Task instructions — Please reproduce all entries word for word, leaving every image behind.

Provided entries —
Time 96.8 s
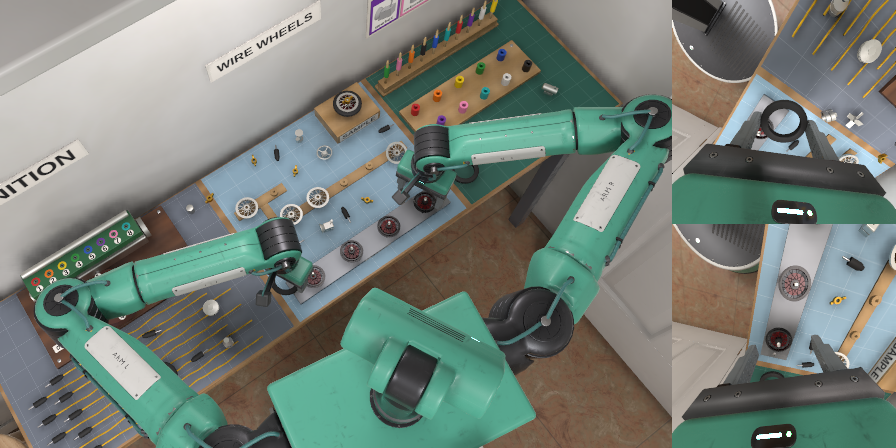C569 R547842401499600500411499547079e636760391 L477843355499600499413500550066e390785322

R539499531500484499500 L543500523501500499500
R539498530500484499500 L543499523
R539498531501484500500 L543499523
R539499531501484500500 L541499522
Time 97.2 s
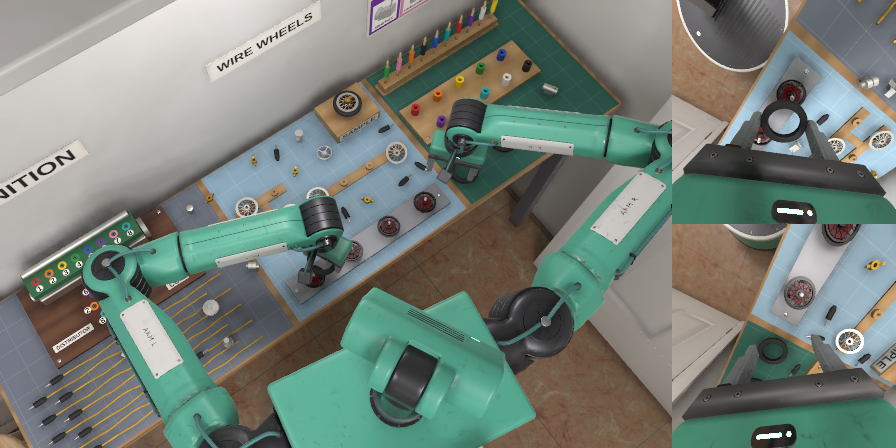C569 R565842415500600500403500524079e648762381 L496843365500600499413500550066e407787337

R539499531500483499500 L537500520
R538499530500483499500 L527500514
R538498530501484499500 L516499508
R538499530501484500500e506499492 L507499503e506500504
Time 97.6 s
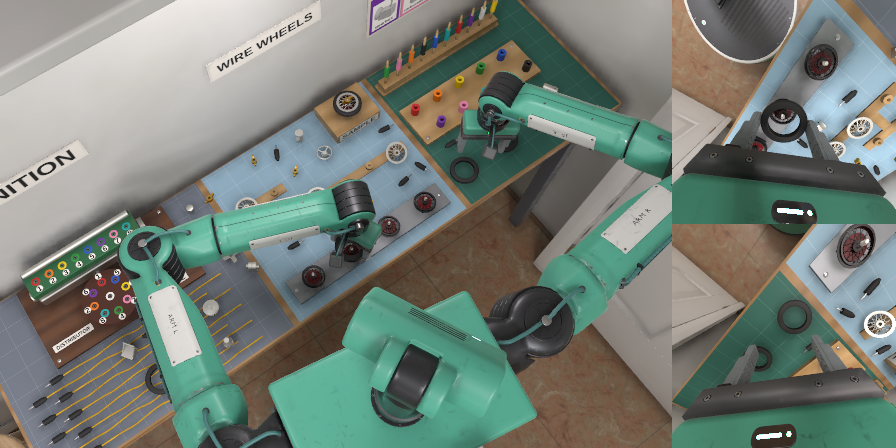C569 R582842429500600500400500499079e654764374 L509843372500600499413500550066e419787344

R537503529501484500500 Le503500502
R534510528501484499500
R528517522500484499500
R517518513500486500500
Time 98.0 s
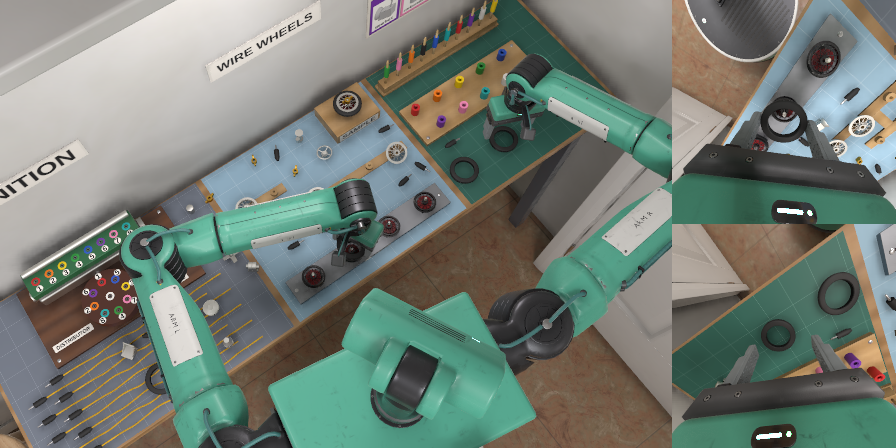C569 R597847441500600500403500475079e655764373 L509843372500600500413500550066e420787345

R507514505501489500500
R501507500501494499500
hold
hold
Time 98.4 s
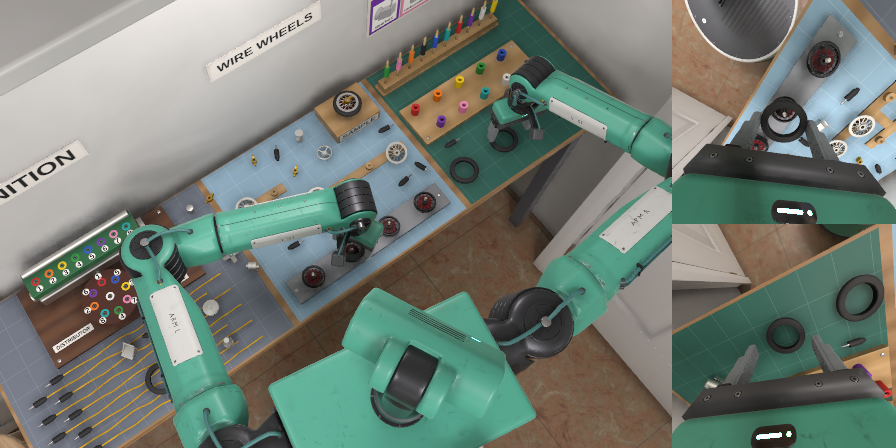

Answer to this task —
Time 96.8 s
C569 R547842401499600500411499547079e636760391 L477843355499600499413500550066e390785322

R539499531500484499500 L543500523501500499500
R539498530500484499500 L543499523
R539498531501484500500 L543499523
R539499531501484500500 L541499522
Time 97.2 s
C569 R565842415500600500403500524079e648762381 L496843365500600499413500550066e407787337

R539499531500483499500 L537500520
R538499530500483499500 L527500514
R538498530501484499500 L516499508
R538499530501484500500e506499492 L507499503e506500504
Time 97.6 s
C569 R582842429500600500400500499079e654764374 L509843372500600499413500550066e419787344

R537503529501484500500 Le503500502
R534510528501484499500
R528517522500484499500
R517518513500486500500
Time 98.0 s
C569 R597847441500600500403500475079e655764373 L509843372500600500413500550066e420787345

R507514505501489500500
R501507500501494499500
hold
hold
Time 98.4 s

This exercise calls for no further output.